The United States is founded on capitalism, which is a structure that lets people work hard, and earn what they desire. As opposed to communism where gains are shared and commonalities are worshiped. According to Psychology Today, “Desires constantly arise in us, only to be replaced by other desires. Without this continuous stream of desires, there would no longer be any reason to do anything: life would grind to a halt, as it does for people who lose the ability to desire. An acute crisis of desire corresponds to boredom, and a chronic crisis to depression.” This review is making the argument that although Bower and Christensen somewhat have the notion that consumers should not dictate the flow of the business, psychology proves otherwise, when the customer is always right and intends to want more. The idea of innovation and creativity go hand in hand when innovation is produced by business; and creativity and desire and the want for new products are produced by the customers. Although the article strongly correlates disruptive technologies with steps to take in case disruptive technology were to happen, it would have been a much stronger article if it understood that customers pave the way for disruptive technology. Moreover, it would have been more instrumental if it not only focused on larger companies that may have the ability to house the disruptive technologyin independent entities, or locate the initial market for disruptive technology among others, but help smaller businesses to succeed in case of a disruptive technology. The article is written very well will points made directly to the article, so overall the article is well done, but it lacked in answering some of the main questions for different industries such as the food industry and their progression into an innovated era. Some business franchises today have developed new disruptive innovative measures in their restaurants, e.g. McDonalds. A customer can walk up to a machine and place their own order rather than having an employee push the buttons. This may not be completely disruptive, but it can be an incremental change to a larger technology in the restaurant industry. It would be fascinating to see where their development leads them when they broke a key component in Bower and Christensen’s article, which is to house the disruptive technology in an independent entity, among others. Perhaps this is the end for McDonalds? If not, the article may make too many assumptions.

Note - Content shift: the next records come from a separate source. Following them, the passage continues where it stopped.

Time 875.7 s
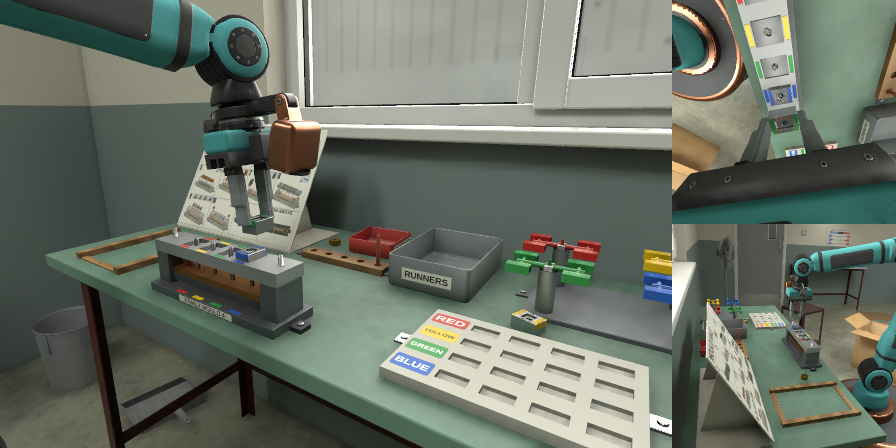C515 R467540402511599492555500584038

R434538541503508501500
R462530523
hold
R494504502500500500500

This section of the review will discuss the final evaluation of the article as it pertains to the overall knowledge of the business area. The article is well written and strong. Although it was written in 1994, one can see that larger business can continue to use the knowledge showcased in the article. It is relevant and up to par with the growing trends of technological advancements. Although this article added other criterion to consider, the main points of Bower and Christensen are extremely relatable if used as a model to consider the growing trends of disruptive technologies. This essay has broken down the article of Bowen and Christensen, and has shed some light on potential future attributes that can be added to the model so other smaller business can use it as well. It has placed the consumer in the frontlines of disruptive technologies, and has provided insightful knowledge into relatable topics that have occurred in the past or are currently occurring.